CAPÍTULO V
Lawford despertó sobresaltado.
Y le pareció que el gemido se repetía.
Saltó de la cama, colocando los pies en las babuchas.
Iba a encender la luz, pero se contuvo y cambió de idea, tomando la pistola que había dejado al alcance de la mano.
Oyó entonces el joven arquitecto como si arañasen la puerta de su apartamiento de soltero. Y siguió otro gemido.
Vino después el ruido de un cuerpo que se desliza hasta caer de rodillas.
Y Charles sintió que se le erizaba el cabello. Le había parecido reconocer a la rabia Nancy Gray, que le había llamado con voz débil, angustiada.
Temiendo lo peor, ajustó un silenciador a su pistola y se dispuso a salir.
Recordó lo que había dicho aquel atardecer a Nancy cuando ambos salían de la redacción del Pacific Star: «Con los “gangsters” hay que emplear procedimientos de “gángster”».

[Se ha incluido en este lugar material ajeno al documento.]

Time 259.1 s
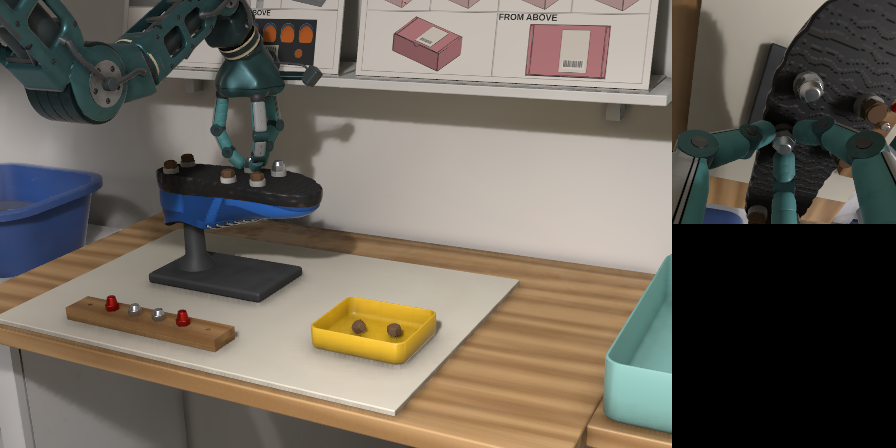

Ellos empleaban a la rubia Nancy como cebo para capturarlo.
Estaba seguro de que lo estarían aguardando.
Sus enemigos habrían calculado que él aprovecharía la oscuridad para apoderarse de la joven y entrarla en su apartamiento.
Y entonces podrían tirar a mansalva, cayese quien cayese.
El joven arquitecto descorrió los cerrojos para dejar la puerta libre, e inmediatamente, desde el interior, pulsó el conmutador que encendía las tres luces correspondientes a aquella parte de la escalera.
Y abrió inmediatamente, quedando él casi en la sombra, mientras los que le estuviesen aguardando quedarían bajo la buena iluminación que había producido.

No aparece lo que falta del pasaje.